Vivo da sempre in una piccola cittadina di provincia del Nord, diventata, vent’anni fa, per qualche calcolo politico-economico, provincia, ed ora, per lo stesso incomprensibile motivo, decaduta. Non conserva grandi retaggi storici, a parte qualche piccolo reperto, e la sua storia è legata principalmente ad un florido periodo tra 1800 e la fine del 1900 ove il settore manifatturiero ha creato una vela che ha aperto orizzonti e lidi in tutto il mondo.
La crisi che tutto colpisce ed uccide, qui ha fatto danni abissali. Là dove il settore manifatturiero  aveva costruito palazzoni ed un indotto economico attivo, restano pochi immigrati che avevano creduto nello stipendio fisso e facile, i loro tappeti appesi ai balconi;  la smaniosa corsa all’oro di commercianti finita dietro a serrande abbassate e cartelli “Cedesi attività”; la prospera ricchezza dei suoi abitanti, scesi dai monti per abitare lussuosi appartamenti in centro, incarcerata nelle finestre spoglie il cui unico abbellimento sui muri è la scritta “Vendesi”.
Torno a casa dopo due settimane di vacanza.
La strada che collega il mondo con la mia città, è una superstrada che taglia la provincia da Sud a Nord. Una striscia di asfalto, le linee di mezzeria sbiadite, e, ad invadere la carreggiata, un groviglio di piante e rovi che non teme confronti con una florida giungla tropicale. Un pericolo per la circolazione e un pessimo biglietto da visita per una città che potrebbe puntare al turismo, ma non lo sa fare.
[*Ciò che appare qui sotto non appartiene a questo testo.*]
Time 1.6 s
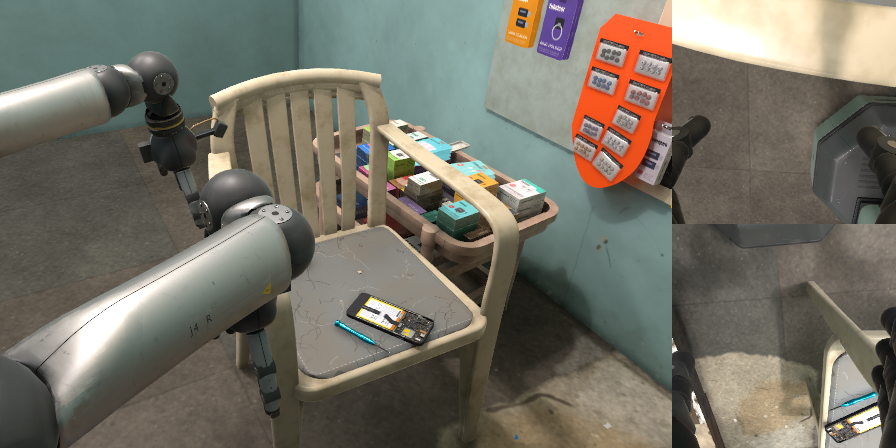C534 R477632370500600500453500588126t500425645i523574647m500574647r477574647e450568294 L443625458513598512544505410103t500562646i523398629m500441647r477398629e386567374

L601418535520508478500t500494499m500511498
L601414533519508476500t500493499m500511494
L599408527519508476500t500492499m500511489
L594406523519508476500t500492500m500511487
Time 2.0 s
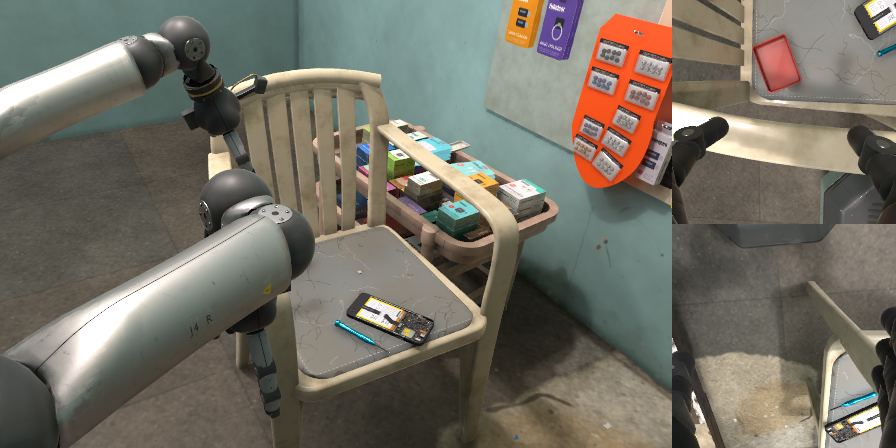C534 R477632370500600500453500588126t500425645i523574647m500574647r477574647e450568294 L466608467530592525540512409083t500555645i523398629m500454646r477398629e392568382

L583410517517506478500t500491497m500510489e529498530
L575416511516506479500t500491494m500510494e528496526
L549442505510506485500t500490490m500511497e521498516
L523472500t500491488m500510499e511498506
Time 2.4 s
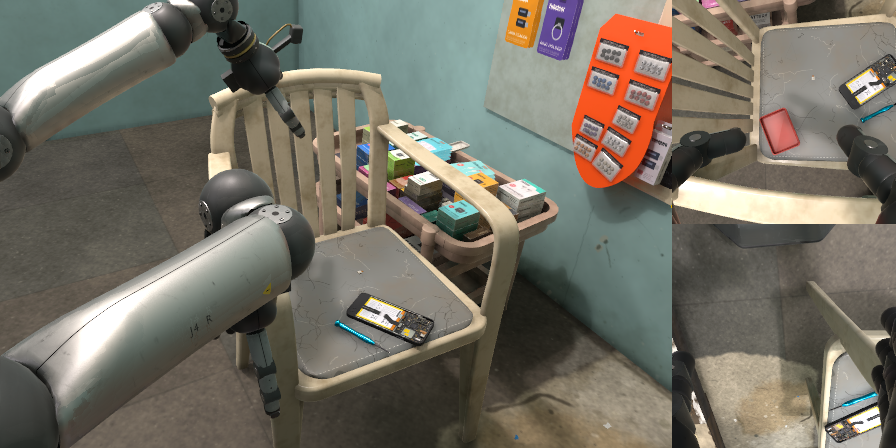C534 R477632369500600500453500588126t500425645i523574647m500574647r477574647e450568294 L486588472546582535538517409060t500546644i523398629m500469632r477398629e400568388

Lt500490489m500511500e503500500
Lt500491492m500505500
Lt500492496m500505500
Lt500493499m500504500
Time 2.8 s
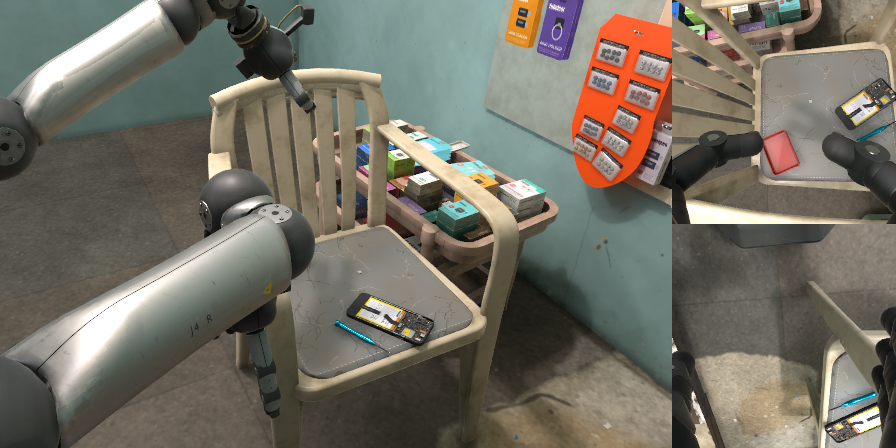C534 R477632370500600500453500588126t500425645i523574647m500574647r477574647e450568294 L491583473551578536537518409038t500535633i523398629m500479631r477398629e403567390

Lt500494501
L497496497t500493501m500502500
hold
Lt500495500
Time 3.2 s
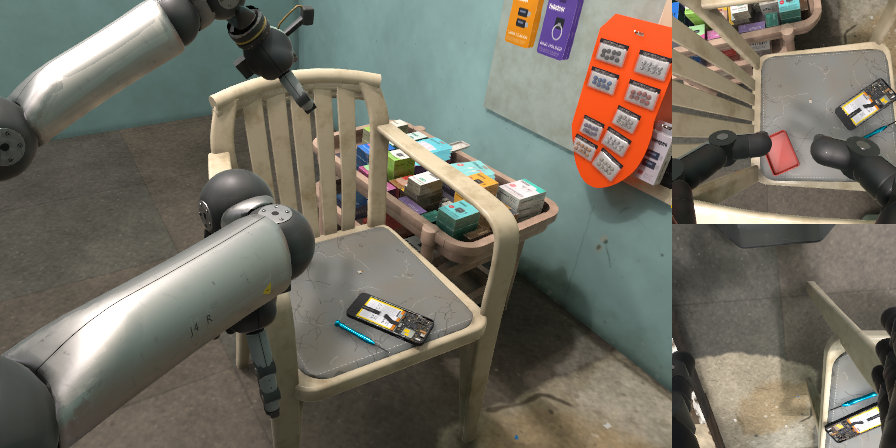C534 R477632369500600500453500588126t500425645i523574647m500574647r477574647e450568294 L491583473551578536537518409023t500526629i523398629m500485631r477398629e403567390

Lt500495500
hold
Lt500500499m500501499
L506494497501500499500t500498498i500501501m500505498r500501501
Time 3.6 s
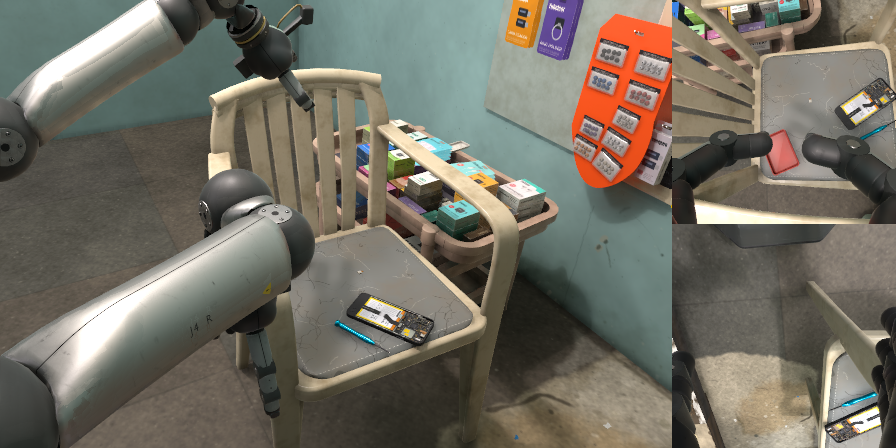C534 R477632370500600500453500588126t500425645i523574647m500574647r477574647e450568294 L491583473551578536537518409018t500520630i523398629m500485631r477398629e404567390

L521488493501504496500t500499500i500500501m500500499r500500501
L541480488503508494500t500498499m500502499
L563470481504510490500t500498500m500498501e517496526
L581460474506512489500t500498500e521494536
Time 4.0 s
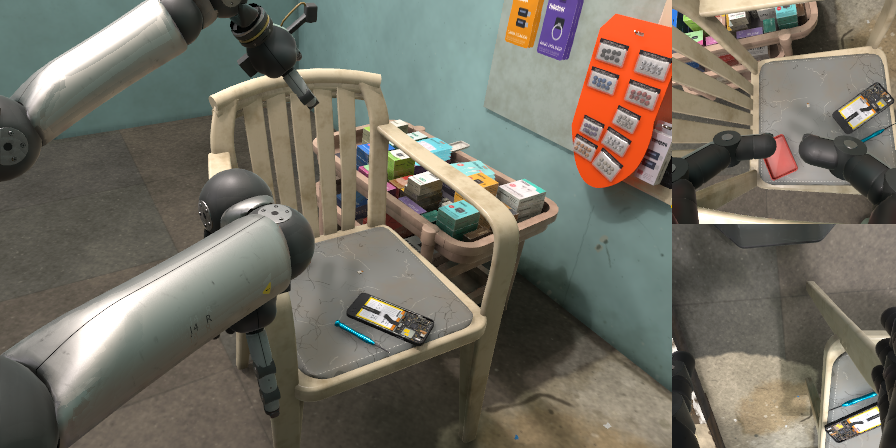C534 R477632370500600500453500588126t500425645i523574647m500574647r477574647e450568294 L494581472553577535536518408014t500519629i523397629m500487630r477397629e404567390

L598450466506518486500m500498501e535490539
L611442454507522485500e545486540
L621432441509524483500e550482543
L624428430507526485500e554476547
Due passi in centro per vedere chi è già tornato, e la via principale, quella del passeggio, appare avvolta in una desolazione da ex Jugoslavia, senza i fori dei cannoni. I negozi sono chiusi, e non per ferie; solo alcune grandi marche in franchising  per uno strano motivo ancora si fidano ad investire nella nostra scalcagnata ex provincia, ma la maggioranza delle attività commerciali storiche ha dovuto battere in ritirata prima del fallimento. Le serrande abbassate, la sporcizia che regna nei locali vuoti, vecchi cartelloni pubblicitari ormai sbiaditi e bruciati dal sole.
Mi rifugio in un bar, un caffè dona consolazione; è Domenica mattina, il bar ha quattro sparuti avventori. “Speriamo che da domani sia meglio, la gente dovrebbe tornare a lavorare” mi confida il barista, e ci scambiamo un sorriso di solidarietà, confidando nel fatto che peggio di così non si può andare.
Dal centro mi dirigo nel borgo antico, unica e rara salvezza per un turismo traballante e molto spesso muto. Quattro sono i bar, tutti aperti e per il resto il nulla; mi domando: “Ma un turista ha solo sempre fame? Magari un libro lo compera, o un gadget, una maglietta, una rivista…”. Pare che la squadra attiva al Comune stia collaborando alla decrescita e alla paralisi totale di una città semideserta, una città destinata a diventare un dormitorio, dalla quale tutti stanno fuggendo, e chi resta, resta solo per lamentarsi.
Dal borgo antico decido di godere della natura che, ancora ricca, avvolge questo spicchio di vita italiana. Non mi inoltro nei sentieri di montagna né in boschi incolti, ma seguo le indicazioni per un parco cittadino, un’aera di verde spontaneo rigoglioso ma salvaguardato e curato dalle manovalanze comunali. Uno scempio, un degrado assurdo, piante rotte secche a terra, erba e rovi a rendere quasi impossibile il passaggio. Cartelli illustrativi danneggiati, panchine distrutte. L’unico desiderio: venirne via al più presto.
Questa è la decadenza.
E si aggiunge in maniera pesante e forte, con atti concreti, a quella profonda in atto da tempo nella mia mente e in quella dei cittadini tutti, giovani e vecchi che siano. Un senso di stallo, di non ritorno, di blocco mentale e fisico. Ci si guarda intorno con diffidenza, con speranze vane e pochi, pochissimi desideri e fiducia nel futuro.
Questa è l’immagine di una città che sta morendo e trascina con sé i buoni propositi e le speranze di chi crede che arrendersi sia il peggior fallimento mai messo in atto.